Quizás el error provenga de un uso antiguo de “luego”, cuyo significado hoy se interpreta como adverbio de tiempo más que como conjunción ilativa, que es el modo en que está presente en la sentencia que volvió popular a Descartes. También es verdad que este último uso añejo conserva una impronta matemática que recuerda en lenguaje de los teoremas, que era el modo por el cual René quería explicarnos el Universo. Claro y distinto.

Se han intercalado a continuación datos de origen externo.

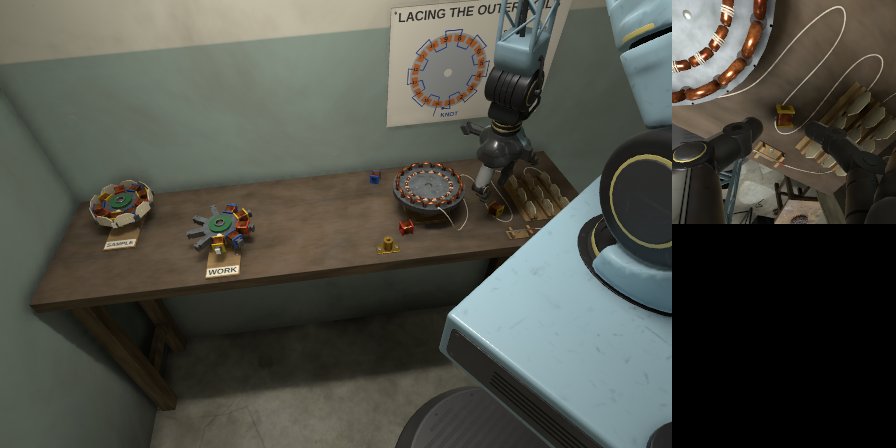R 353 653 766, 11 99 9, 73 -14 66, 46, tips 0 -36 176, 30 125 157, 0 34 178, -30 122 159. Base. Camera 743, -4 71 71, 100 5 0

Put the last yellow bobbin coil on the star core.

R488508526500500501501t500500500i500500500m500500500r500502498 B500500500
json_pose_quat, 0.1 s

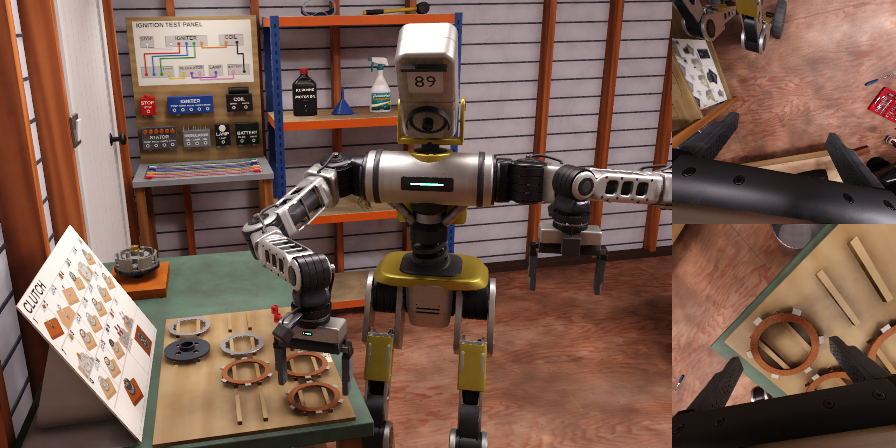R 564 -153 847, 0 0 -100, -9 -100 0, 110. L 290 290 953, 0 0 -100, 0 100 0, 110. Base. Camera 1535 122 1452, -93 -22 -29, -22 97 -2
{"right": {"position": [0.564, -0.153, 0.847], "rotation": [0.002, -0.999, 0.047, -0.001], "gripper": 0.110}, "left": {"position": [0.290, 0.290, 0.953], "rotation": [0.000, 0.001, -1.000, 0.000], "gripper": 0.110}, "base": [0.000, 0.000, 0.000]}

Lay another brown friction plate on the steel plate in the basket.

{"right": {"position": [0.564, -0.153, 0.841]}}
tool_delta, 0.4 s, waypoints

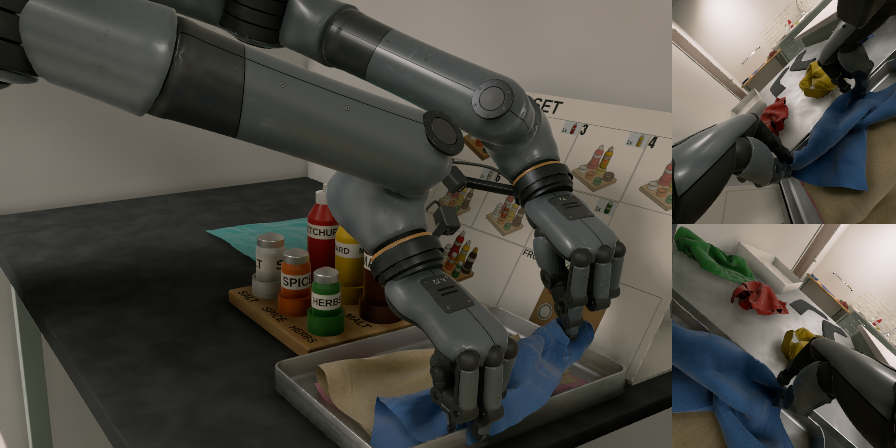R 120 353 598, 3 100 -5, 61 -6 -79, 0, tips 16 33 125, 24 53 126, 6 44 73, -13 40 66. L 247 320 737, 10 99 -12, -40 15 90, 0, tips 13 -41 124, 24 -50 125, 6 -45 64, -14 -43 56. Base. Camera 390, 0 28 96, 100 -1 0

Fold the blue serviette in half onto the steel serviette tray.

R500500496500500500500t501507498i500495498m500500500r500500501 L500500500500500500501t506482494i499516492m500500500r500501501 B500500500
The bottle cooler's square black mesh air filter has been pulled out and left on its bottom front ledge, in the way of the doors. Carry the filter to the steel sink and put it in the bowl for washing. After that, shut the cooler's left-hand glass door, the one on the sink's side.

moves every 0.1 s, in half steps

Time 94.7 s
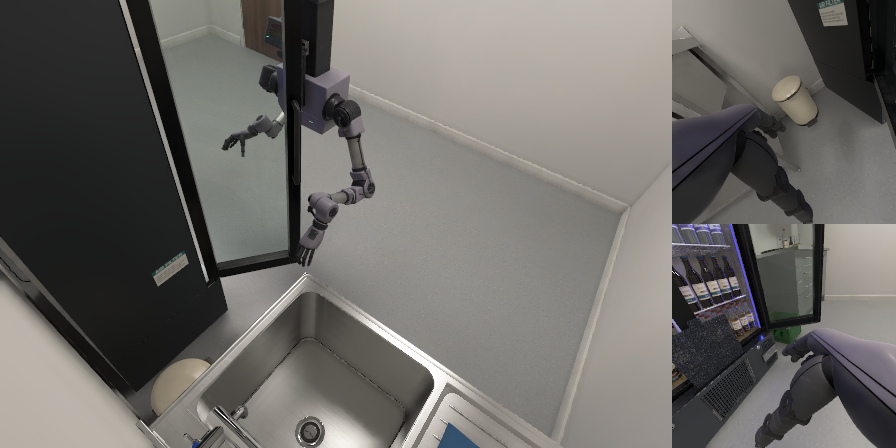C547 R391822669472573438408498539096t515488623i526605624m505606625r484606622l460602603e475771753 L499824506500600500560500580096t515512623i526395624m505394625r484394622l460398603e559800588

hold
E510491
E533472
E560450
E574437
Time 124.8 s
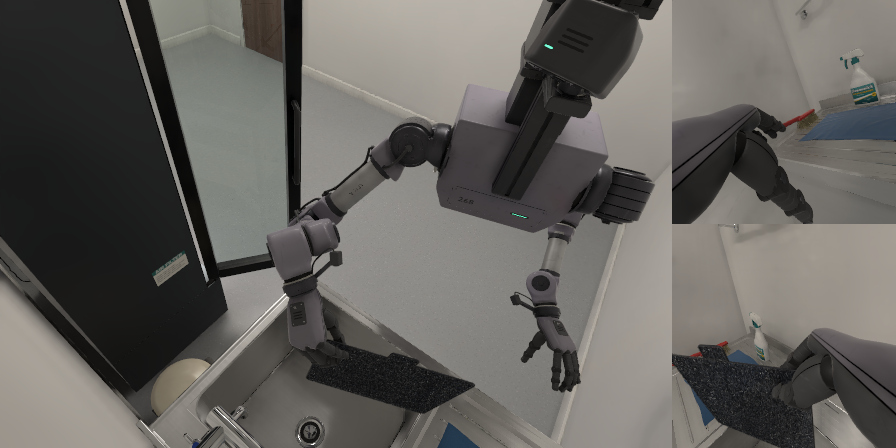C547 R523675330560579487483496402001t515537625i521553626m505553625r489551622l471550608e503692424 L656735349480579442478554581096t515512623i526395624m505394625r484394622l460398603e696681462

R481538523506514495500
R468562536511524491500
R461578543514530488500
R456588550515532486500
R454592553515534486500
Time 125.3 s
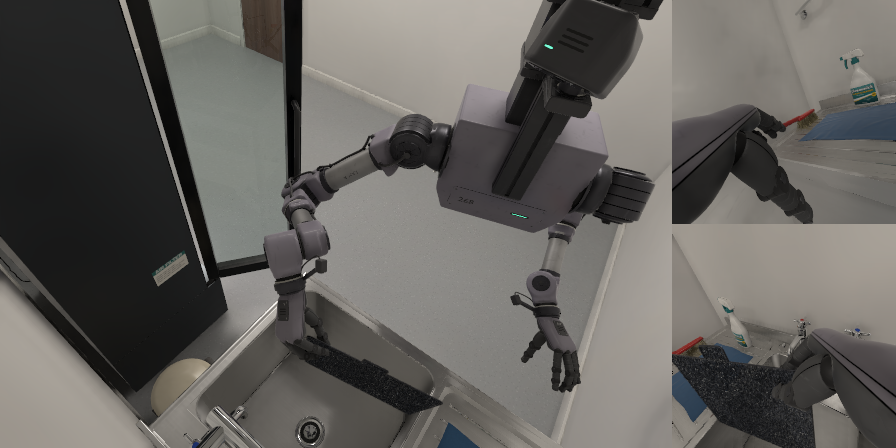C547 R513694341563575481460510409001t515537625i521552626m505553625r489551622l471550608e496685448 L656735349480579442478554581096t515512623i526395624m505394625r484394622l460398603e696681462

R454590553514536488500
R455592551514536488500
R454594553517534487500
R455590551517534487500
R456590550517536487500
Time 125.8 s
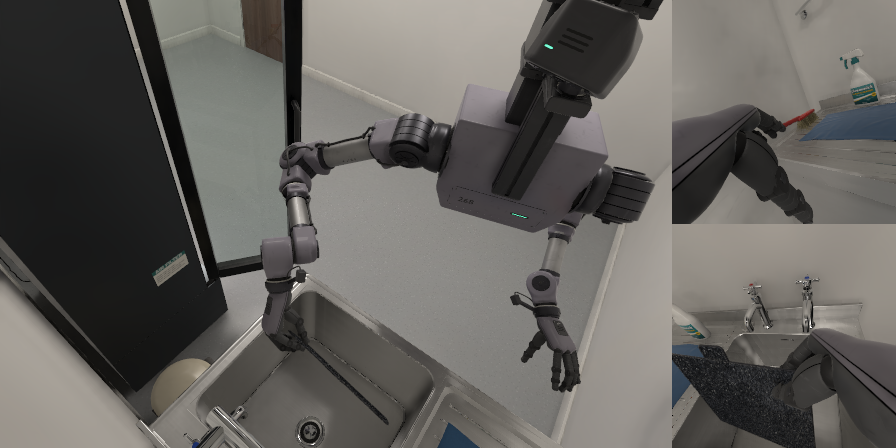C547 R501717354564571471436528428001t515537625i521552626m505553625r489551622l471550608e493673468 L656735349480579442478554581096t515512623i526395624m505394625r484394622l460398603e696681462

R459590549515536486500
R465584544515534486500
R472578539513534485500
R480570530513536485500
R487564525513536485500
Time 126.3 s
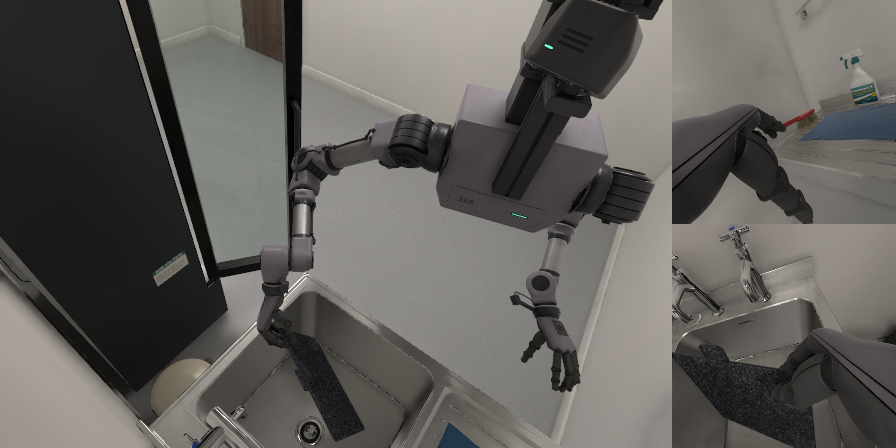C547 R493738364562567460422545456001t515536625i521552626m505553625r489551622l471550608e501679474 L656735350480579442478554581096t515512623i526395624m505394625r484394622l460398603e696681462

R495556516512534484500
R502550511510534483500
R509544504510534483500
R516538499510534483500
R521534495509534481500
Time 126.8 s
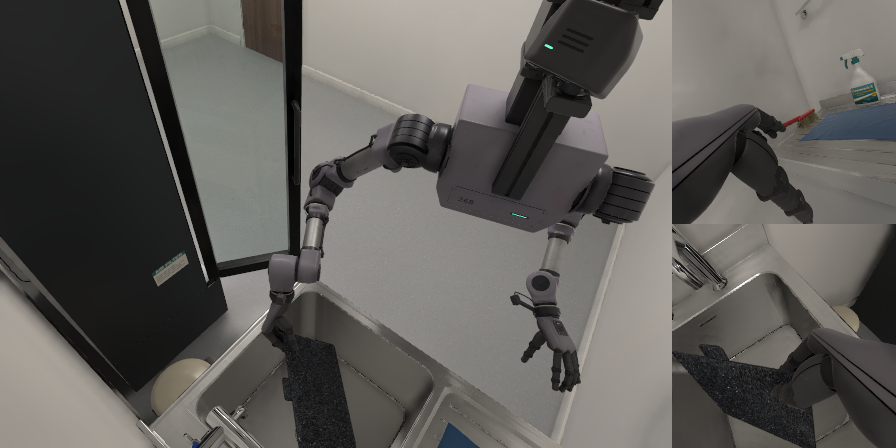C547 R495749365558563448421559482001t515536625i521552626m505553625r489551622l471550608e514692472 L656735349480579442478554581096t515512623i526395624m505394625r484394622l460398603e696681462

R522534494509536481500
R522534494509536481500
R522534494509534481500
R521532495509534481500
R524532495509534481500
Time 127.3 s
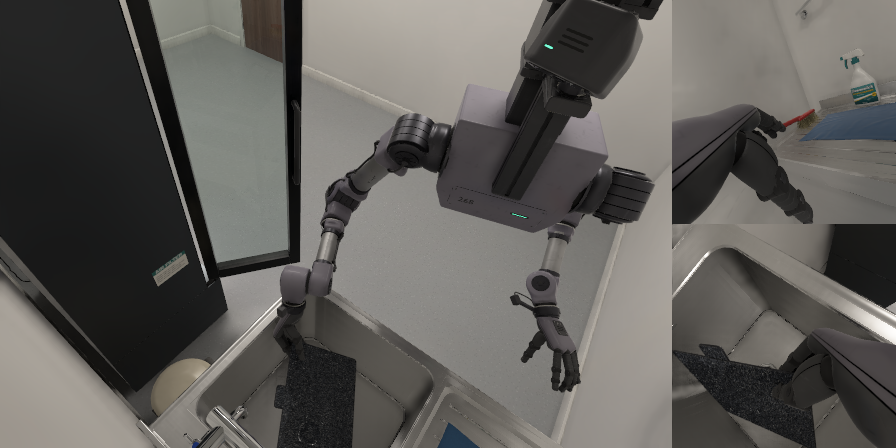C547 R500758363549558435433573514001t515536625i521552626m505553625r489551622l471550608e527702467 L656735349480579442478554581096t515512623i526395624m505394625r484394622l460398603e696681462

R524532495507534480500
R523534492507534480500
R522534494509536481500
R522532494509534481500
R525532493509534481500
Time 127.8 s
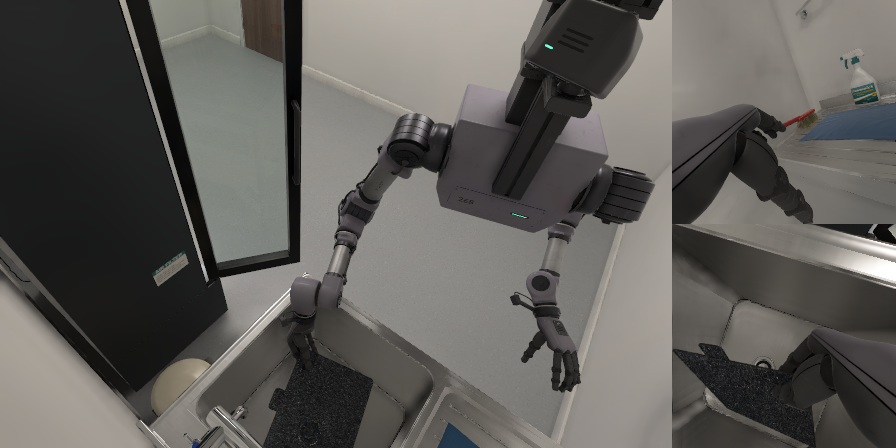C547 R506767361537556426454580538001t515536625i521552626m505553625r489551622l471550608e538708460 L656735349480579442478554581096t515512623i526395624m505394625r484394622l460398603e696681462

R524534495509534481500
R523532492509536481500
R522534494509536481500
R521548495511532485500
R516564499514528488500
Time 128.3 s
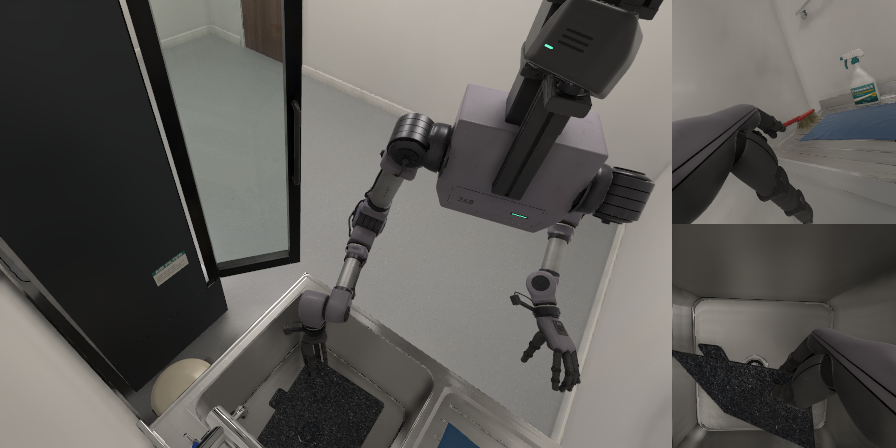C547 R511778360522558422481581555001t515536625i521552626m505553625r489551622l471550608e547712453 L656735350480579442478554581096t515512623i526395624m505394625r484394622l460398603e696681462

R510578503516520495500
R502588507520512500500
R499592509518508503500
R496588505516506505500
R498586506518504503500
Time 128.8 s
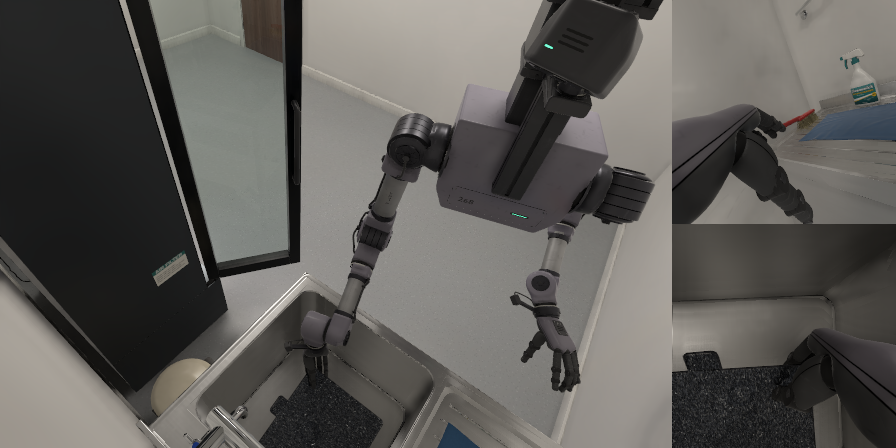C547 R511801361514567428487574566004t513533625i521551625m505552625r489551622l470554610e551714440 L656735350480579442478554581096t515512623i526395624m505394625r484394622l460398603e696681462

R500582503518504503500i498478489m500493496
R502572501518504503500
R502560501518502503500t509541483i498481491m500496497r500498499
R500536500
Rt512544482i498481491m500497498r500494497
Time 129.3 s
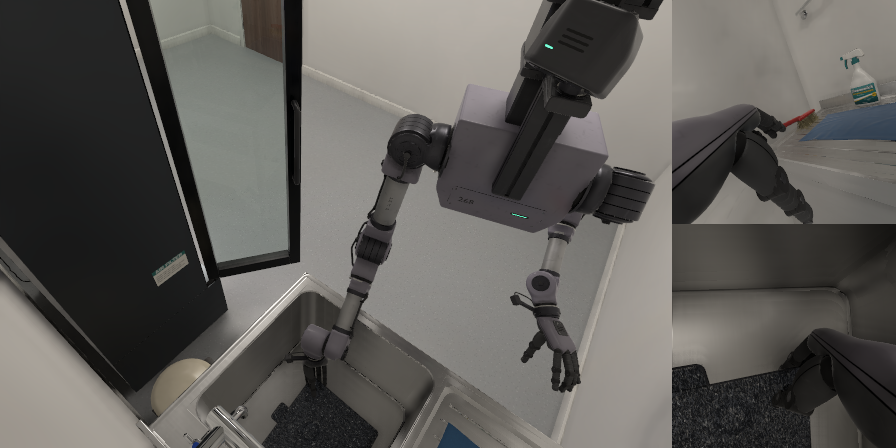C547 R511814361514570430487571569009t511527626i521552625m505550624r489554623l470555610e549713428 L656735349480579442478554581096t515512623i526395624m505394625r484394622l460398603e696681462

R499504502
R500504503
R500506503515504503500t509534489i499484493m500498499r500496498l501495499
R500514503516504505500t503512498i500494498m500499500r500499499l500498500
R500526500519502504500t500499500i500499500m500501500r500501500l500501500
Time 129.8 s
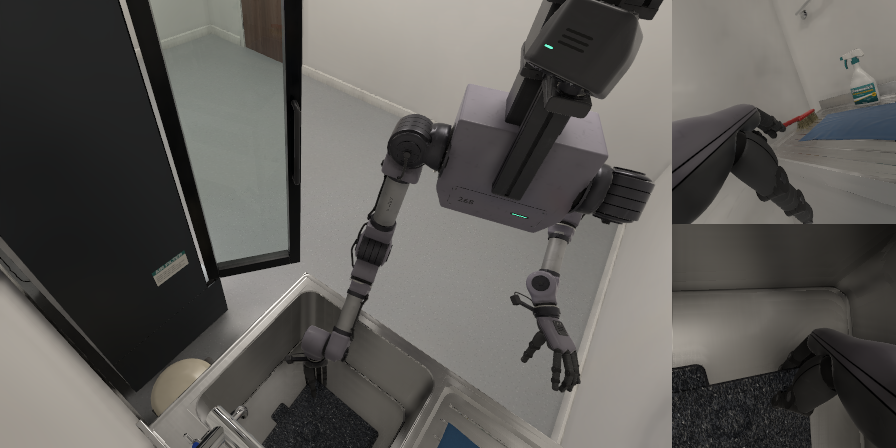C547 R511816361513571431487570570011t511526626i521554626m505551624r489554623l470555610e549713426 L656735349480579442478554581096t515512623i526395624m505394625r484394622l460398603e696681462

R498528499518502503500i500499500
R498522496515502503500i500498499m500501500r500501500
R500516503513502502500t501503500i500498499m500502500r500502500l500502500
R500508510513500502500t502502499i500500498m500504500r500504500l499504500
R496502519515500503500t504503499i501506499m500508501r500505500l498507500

Lo cierto es que la interpretación errónea introduce un tema que es ajeno a Descartes. Un costado existencialista que pregunta sobre la relación entre el pensamiento y la vida. Una compleja cuestión de precedencias. Pienso y después vivo, o primero vivo y luego pienso. Este dilema es el que enfrenta el poeta y lo hace con una condena. Basta de pensar es su grito.


Pensar es una moneda de dos caras. Su denuncia es a una de ellas, la del pensamiento como mecanismo encubridor de la realidad. Cuando el pensar se convierte en un artilugio, una red que termina tejiendo una coraza que nos aleja de la vida, que nos impide ver lo que ocurre a nuestro alrededor. Alguien llora aquí, pero nadie parece darse cuenta. La razón puede volvernos sordos al dolor de los otros. Del nuestro se encargan los sentidos.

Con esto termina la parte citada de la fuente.